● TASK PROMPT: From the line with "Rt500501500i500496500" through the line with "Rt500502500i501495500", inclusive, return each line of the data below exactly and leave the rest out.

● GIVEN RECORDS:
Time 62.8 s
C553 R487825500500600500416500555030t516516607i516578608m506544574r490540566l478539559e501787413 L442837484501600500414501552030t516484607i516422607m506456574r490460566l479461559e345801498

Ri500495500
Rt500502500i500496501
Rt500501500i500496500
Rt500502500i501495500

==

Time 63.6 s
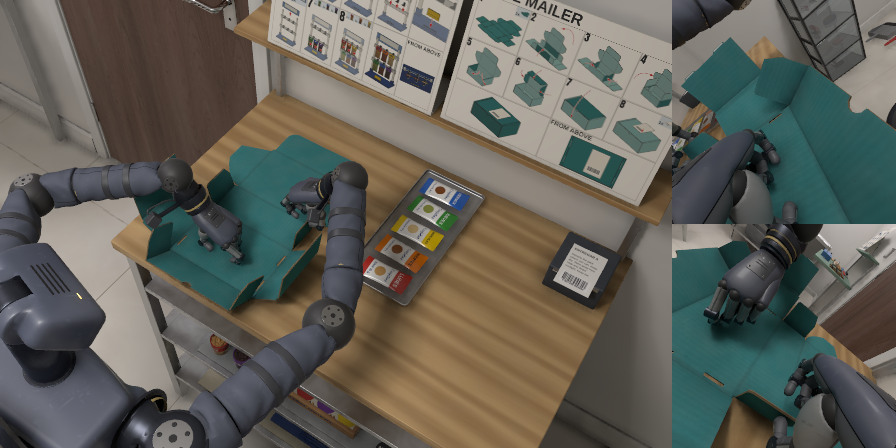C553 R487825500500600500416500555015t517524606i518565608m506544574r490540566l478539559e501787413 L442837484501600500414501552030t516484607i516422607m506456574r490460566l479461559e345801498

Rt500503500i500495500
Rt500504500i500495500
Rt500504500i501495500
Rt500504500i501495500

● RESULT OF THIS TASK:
Rt500501500i500496500
Rt500502500i501495500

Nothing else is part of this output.